While the project was rooted in basic research, its findings have significant implications for the medical field, particularly concerning gut health.

This project yielded significant conclusions. First, we engineered mutant gut commensal Klebsiella strains that accumulate AI-2 and successfully colonised mice intestines. We also developed a reproducible and accurate GC-MS method for measuring AI-2 in biological samples, involving the first synthesis of [1-D3]-DPD as an internal standard. This method, combined with double derivatization and a simple extraction protocol, precisely measured AI-2 in the ceca of mice inoculated with engineered Klebsiella ARO112 strains, showing excellent specificity and linearity for microbiota research.
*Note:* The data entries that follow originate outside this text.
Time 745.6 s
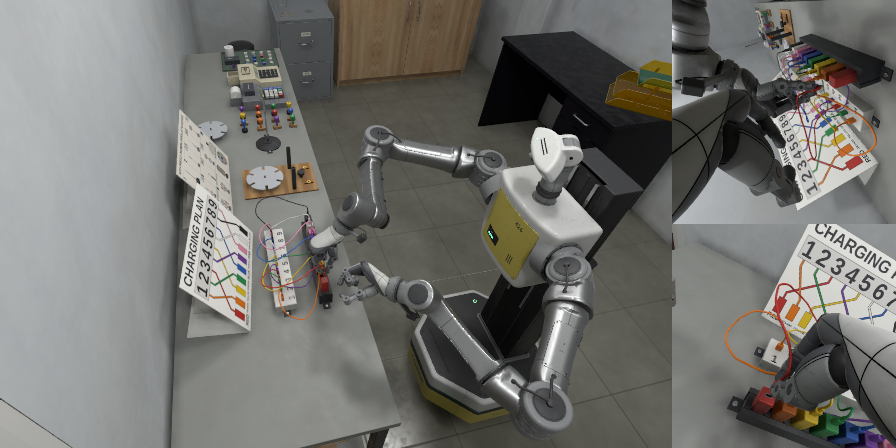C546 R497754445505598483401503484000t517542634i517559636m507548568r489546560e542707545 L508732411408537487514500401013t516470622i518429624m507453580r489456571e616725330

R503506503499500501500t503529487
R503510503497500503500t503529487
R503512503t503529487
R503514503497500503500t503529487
Second, we synthesized AI-2 prodrugs designed for safe intestinal delivery, with AI-2 attached to D-glucose or D-galactose via glycosidic bonds. This specific approach is called colon specific drug delivery system. AI-2, thus bound to a sugar molecule, passes intact through the upper gastrointestinal tract and, after being transported to the intestine, is subsequently released by bacterial glycosyl hydrolases.
Hydrolysability of AI-2 prodrugs was tested in vitro using commercial glycosidases and AI-2 release was demonstrated using the Vibrio harveyi bioluminescence assay. Testing with real mouse intestinal content samples confirmed the presence of necessary enzymes, indicating that the intestinal microflora can break down these AI-2 prodrugs.
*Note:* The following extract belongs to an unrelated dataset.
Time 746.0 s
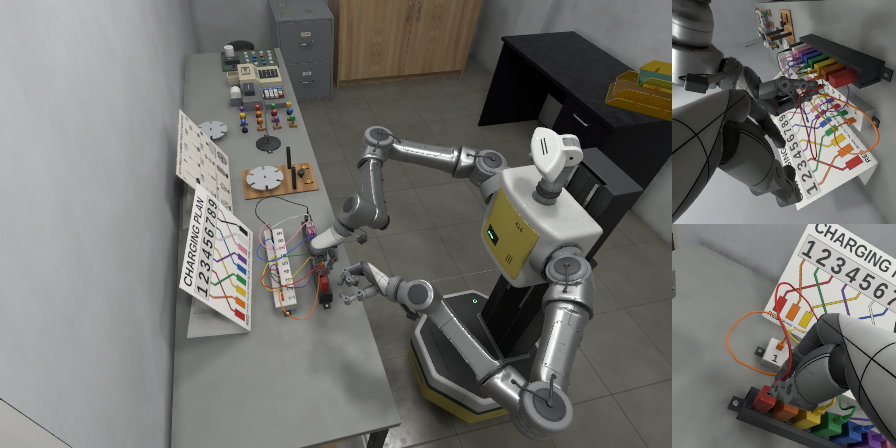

Additionally, a review article on AI-2 analogs was published, summarizing the synthesis and biological activities of known AI-2 derivatives. This theoretical work provided insights into structure-activity relationships, leading to the synthesis of a new class of AI-2 analogs, which were tested in the Vibrio harveyi bioluminescence assay during this project.
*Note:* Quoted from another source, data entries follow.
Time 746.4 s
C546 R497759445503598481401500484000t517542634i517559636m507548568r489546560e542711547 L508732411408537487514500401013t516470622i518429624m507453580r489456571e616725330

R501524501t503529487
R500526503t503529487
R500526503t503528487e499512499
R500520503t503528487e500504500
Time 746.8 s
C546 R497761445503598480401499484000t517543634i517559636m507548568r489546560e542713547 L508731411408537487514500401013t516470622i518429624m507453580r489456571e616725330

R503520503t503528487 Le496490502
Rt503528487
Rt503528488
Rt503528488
Quorum sensing (QS) therapies are gaining attention, particularly as alternatives to traditional antibiotics for controlling bacterial infections. While anti-QS therapies are being explored, we propose QS therapies that leverage AI-2's ability to regulate colonisation and species interactions in multi-species communities. Our aim is to develop strategies that maintain healthy gut microbiota and protect against pathogenic bacteria.
New AI-2 prodrugs and stable AI-2 analogues have potential pharmacological applications. These innovations have significant potential for societal impact and further research, as manipulating native signals and interactions using AI-2 prodrugs could prevent infections, obesity, diabetes, inflammatory bowel diseases, and gastrointestinal cancers. Moreover, these molecules could offer therapeutic solutions without promoting resistance, a major issue with traditional antibiotics.
The synthesis of AI-2 analogues, a key part of this project, showed promising activity and stability, potentially leading to patentable discoveries. In collaboration with the ITQB Technology Transfer Office, we will ensure proper intellectual property protection and knowledge transfer.
The new [1-D3]-DPD synthesis provides the scientific community with an important analytical standard for studying microbiome-related processes in vivo. Accurate AI-2 quantification enables researchers to investigate its concentration changes in the gut and its role in microbiota dynamics. This method is applicable to other complex biological samples, offering valuable data for QS studies across various scientific disciplines.